OpenAI’s ‘DALL-E’ Generates Images From Text Descriptions
Artificial intelligence has gotten very good at some things — it’s even approaching the capability of people when it comes to recognizing objects and generating text. What about art? OpenAI has devised a new neural network called DALL-E (it’s like Dali with a nod to beloved Pixar robot WALL-E). All you need to do is give DALL-E some instructions, and it can draw an image for you. Sometimes the renderings are little better than fingerpainting, but other times they’re startlingly accurate portrayals.
OpenAI has made news lately for its GPT neural networks, which are sometimes referred to as “fake news generators” because of how well they can make up lies to support the input text. GPT3 showed that large neural networks can complete complex linguistic tasks. The team wanted to see how well such an AI could move between text and images. Like GPT3, DALL-E supports “zero-shot reasoning,” allowing it to generate an answer from a description and cue without any additional training. Unlike GPT, DALL-E is a transformer language model that can accept both text and images as input. DALL-E doesn’t need precise values and instructions like a 3D rendering engine; its past training allows it to fill in the blanks to add details that aren’t stated in the request.
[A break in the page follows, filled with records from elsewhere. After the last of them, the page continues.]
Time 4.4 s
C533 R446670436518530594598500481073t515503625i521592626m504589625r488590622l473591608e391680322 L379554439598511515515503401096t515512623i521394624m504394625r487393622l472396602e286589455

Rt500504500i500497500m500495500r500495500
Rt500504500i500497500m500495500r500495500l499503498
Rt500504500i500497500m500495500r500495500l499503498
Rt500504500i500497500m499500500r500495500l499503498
Case in point: See below for some baby penguins wearing Christmas sweaters and playing the guitar. You don’t need to say the penguin has a Santa hat — DALL-E just comes up with that detail on its own in several renderings.
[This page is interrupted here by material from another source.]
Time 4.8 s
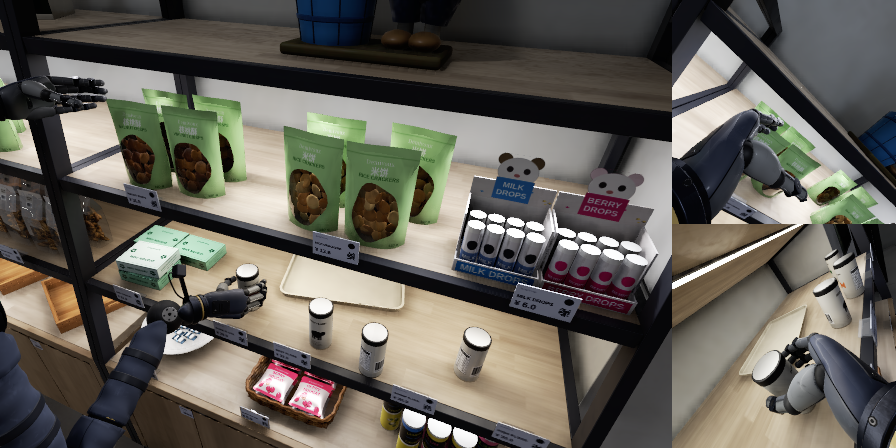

DALL-E also has a better understanding of objects in context compared with other AI artists. For example, you can ask DALL-E for a picture of a phone or vacuum cleaner from a specified period of time, and it understands how those objects have changed. Well, at least generally. Some of the images will have buttons in the wrong place or a bizarre shape. But these are all rendered from scratch in the AI.
That whimsical streak helps DALL-E combine multiple concepts in fascinating ways. When asked to merge a snail and a harp, it comes up with some clever variations on the theme. With more straightforward instructions such as “draw an emoji of a lovestruck avocado,” you get some artful and rather adorable options that Unicode should look at adding to the official emoji list.
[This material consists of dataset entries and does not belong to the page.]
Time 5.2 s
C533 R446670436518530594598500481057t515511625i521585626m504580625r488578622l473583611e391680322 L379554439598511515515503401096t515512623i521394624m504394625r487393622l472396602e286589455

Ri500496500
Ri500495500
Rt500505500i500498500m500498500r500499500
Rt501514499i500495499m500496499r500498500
The team also showed that DALL-E can combine text instructions and a visual prompt. You can feed it an image and ask for a modification of that same image. For instance, you could show DALL-E a cat and ask for a sketch of the cat. You can also have DALL-E add sunglasses to the cat or make it a different color.
OpenAI has a page where you can play around with some of the more interesting input values. The model is still fairly limited, but this is just the start. OpenAI plans to study how DALL-E could impact the economy (add illustrators to the list of jobs threatened by AI) and the possibility for bias in the outputs.